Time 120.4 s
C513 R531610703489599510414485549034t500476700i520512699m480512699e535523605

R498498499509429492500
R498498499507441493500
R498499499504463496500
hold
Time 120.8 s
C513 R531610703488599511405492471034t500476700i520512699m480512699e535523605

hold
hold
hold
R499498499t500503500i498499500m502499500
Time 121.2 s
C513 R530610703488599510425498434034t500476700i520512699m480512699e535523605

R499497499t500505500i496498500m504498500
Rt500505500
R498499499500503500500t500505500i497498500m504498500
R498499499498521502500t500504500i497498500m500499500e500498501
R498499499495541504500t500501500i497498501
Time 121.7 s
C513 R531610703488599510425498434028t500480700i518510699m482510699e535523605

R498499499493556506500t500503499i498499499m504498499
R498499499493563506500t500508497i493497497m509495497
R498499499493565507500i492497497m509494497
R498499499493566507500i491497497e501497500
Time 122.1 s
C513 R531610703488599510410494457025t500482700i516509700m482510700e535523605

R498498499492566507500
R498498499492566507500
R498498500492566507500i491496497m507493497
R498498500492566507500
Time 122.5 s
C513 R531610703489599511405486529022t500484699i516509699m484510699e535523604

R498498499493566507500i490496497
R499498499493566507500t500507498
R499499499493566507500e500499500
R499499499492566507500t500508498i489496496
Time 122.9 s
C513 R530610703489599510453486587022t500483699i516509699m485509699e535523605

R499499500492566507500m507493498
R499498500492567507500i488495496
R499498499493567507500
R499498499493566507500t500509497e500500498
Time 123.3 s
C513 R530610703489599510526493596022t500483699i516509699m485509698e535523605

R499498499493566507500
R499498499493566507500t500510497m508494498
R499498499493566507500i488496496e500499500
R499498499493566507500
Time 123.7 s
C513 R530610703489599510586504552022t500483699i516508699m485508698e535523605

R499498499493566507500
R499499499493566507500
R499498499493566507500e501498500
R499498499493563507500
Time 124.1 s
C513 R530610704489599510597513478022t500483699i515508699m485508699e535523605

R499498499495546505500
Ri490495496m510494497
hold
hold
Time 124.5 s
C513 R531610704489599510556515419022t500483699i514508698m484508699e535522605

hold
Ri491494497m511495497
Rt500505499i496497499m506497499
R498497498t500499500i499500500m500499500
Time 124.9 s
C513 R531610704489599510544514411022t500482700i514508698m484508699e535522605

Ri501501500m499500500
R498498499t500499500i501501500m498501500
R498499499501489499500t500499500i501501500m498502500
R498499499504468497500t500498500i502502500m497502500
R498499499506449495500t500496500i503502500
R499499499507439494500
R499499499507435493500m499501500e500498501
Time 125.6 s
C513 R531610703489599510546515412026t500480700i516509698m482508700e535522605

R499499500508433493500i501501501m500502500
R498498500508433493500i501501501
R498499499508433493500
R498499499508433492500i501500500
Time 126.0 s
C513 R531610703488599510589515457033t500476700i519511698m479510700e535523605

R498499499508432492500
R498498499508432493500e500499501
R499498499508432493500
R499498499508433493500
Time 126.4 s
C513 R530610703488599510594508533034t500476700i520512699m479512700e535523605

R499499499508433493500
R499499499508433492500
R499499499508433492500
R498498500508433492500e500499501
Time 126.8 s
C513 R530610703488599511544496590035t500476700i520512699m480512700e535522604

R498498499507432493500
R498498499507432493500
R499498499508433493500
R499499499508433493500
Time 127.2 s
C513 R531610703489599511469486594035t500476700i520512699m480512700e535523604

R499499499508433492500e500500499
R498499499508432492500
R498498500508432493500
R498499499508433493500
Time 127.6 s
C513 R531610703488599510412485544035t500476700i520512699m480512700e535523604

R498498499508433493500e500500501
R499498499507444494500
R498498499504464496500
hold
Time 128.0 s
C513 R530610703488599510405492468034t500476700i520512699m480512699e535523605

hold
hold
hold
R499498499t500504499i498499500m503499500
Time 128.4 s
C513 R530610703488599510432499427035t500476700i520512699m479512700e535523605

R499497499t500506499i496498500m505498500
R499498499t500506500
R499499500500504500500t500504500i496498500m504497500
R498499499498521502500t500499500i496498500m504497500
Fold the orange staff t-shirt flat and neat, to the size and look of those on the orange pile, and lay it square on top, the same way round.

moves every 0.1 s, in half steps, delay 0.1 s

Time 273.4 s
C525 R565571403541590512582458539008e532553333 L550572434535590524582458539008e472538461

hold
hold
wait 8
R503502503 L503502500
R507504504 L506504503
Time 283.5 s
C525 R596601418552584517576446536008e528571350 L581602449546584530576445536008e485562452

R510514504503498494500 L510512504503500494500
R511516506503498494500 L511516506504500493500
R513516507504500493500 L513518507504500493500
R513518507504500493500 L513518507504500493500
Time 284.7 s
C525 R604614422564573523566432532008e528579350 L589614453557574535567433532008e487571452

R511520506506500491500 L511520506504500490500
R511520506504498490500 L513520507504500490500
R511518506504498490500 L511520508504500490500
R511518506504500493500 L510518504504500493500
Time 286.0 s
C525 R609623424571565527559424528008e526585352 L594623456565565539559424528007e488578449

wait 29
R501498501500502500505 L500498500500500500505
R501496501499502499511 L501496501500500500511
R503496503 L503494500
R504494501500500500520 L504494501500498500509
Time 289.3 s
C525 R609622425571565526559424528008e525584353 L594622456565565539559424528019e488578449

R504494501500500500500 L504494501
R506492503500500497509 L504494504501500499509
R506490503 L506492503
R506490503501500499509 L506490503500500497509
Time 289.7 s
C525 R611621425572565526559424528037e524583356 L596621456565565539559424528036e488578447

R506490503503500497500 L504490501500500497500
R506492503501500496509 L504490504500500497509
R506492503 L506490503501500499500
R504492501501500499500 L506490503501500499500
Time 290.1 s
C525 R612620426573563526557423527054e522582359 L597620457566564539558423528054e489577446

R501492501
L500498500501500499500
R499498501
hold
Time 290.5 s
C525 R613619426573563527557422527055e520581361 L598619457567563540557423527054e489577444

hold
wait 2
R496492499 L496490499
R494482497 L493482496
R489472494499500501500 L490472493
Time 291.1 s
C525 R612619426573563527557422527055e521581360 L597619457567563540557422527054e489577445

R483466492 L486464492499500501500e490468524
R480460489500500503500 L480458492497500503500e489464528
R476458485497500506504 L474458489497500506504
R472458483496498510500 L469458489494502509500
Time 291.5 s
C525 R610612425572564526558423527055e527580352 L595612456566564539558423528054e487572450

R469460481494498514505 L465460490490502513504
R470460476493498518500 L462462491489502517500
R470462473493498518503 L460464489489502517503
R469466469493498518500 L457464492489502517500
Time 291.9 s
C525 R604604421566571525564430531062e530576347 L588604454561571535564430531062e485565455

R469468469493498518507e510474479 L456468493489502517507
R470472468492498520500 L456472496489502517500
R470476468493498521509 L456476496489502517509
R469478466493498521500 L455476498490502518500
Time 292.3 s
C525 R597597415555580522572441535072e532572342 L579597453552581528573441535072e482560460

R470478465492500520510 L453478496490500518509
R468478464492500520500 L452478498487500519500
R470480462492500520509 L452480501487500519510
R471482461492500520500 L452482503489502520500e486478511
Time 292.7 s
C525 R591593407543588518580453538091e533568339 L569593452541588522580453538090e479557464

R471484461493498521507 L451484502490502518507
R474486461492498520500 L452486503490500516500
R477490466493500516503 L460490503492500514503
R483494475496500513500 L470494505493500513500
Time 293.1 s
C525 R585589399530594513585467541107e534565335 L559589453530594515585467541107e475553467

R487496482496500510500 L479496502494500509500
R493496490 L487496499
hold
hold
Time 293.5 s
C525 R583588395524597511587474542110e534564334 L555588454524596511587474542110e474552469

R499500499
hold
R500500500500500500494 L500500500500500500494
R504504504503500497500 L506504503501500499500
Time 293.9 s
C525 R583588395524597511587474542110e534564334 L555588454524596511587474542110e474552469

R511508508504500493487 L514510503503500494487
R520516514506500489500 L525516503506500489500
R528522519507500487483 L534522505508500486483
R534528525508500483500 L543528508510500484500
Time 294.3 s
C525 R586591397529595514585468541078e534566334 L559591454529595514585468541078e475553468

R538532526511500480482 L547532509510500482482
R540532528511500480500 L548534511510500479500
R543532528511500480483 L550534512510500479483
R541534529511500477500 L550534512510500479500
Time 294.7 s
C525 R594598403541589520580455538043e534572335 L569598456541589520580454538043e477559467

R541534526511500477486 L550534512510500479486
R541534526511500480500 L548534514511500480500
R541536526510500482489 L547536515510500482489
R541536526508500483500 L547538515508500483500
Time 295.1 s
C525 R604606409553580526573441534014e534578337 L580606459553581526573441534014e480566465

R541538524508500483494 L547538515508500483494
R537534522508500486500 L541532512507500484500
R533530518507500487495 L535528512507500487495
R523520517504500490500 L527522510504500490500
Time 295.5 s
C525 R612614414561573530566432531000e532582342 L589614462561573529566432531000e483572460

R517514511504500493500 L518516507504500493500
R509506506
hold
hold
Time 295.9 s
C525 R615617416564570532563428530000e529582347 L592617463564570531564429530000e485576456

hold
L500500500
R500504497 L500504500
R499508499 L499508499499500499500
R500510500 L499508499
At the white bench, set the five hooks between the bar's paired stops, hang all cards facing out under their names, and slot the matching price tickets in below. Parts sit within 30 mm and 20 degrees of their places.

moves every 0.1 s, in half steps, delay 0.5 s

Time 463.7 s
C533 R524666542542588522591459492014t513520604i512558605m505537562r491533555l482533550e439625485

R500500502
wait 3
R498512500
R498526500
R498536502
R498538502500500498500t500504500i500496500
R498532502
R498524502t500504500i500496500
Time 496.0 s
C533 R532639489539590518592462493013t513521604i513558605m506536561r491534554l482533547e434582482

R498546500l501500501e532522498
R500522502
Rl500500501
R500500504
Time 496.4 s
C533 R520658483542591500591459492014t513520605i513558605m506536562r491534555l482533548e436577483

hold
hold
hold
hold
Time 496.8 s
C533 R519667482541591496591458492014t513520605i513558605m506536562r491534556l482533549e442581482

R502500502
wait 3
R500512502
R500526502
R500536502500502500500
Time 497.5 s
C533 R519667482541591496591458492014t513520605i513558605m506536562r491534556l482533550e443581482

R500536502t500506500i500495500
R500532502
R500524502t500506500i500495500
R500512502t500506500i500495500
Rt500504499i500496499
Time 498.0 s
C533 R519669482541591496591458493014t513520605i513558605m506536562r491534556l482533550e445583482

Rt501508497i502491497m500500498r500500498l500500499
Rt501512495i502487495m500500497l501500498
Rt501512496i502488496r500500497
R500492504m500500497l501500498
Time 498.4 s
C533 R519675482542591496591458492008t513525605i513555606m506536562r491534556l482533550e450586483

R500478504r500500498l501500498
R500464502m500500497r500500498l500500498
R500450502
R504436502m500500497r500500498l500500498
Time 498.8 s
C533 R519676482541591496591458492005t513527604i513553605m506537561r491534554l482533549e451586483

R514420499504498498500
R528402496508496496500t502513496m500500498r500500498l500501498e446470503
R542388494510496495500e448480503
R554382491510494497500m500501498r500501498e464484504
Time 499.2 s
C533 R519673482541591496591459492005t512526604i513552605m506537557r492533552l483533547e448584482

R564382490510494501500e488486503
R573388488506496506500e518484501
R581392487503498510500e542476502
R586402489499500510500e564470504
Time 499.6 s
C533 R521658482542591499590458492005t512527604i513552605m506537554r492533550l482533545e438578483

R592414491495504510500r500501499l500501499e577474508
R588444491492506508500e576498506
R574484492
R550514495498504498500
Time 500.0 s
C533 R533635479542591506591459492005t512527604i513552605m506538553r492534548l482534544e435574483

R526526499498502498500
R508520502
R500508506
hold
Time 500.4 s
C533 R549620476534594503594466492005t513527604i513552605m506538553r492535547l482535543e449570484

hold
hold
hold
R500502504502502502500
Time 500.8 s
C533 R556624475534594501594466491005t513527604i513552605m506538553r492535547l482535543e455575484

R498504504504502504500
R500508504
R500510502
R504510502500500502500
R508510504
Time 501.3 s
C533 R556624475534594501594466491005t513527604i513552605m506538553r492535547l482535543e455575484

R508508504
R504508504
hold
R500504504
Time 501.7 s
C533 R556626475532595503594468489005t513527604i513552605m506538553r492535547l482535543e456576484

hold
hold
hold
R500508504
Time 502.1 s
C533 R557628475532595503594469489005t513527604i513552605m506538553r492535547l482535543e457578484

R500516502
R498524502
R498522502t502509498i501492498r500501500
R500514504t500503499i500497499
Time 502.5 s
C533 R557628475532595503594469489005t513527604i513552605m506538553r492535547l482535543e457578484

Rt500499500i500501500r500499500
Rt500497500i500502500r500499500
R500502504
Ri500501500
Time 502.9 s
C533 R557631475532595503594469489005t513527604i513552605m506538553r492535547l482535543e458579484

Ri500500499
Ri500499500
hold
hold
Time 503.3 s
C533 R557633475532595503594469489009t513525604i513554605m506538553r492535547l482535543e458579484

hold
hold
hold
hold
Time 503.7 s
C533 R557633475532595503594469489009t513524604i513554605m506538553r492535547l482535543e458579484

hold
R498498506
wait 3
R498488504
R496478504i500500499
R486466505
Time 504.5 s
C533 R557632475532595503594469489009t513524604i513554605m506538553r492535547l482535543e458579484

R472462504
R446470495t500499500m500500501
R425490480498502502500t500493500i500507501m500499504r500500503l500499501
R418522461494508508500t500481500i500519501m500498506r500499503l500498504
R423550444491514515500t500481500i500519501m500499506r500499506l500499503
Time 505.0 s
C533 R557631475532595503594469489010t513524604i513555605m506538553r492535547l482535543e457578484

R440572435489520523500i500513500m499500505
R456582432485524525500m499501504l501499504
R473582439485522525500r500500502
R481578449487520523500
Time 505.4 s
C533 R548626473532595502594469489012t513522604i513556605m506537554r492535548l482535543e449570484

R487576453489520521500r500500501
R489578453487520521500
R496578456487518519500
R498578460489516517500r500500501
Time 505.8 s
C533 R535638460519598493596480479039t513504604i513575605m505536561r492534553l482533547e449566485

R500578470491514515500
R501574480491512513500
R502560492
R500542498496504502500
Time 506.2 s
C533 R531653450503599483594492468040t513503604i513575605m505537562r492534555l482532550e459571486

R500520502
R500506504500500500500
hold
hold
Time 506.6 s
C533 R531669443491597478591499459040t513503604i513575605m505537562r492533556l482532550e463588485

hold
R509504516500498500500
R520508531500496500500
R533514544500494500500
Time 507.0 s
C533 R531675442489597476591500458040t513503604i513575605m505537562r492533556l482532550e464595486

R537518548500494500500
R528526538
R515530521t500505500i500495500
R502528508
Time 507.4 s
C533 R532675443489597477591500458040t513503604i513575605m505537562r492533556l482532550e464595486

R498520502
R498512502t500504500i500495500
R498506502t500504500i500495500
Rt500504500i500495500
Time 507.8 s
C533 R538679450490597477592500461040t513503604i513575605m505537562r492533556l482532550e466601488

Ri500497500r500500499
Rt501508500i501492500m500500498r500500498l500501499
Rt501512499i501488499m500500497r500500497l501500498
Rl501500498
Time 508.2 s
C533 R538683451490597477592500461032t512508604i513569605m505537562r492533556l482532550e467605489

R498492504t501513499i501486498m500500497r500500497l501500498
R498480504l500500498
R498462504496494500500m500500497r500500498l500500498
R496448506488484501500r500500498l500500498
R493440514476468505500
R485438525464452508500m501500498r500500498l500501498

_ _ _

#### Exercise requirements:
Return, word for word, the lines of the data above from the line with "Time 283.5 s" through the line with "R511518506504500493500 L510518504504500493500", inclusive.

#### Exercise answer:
Time 283.5 s
C525 R596601418552584517576446536008e528571350 L581602449546584530576445536008e485562452

R510514504503498494500 L510512504503500494500
R511516506503498494500 L511516506504500493500
R513516507504500493500 L513518507504500493500
R513518507504500493500 L513518507504500493500
Time 284.7 s
C525 R604614422564573523566432532008e528579350 L589614453557574535567433532008e487571452

R511520506506500491500 L511520506504500490500
R511520506504498490500 L513520507504500490500
R511518506504498490500 L511520508504500490500
R511518506504500493500 L510518504504500493500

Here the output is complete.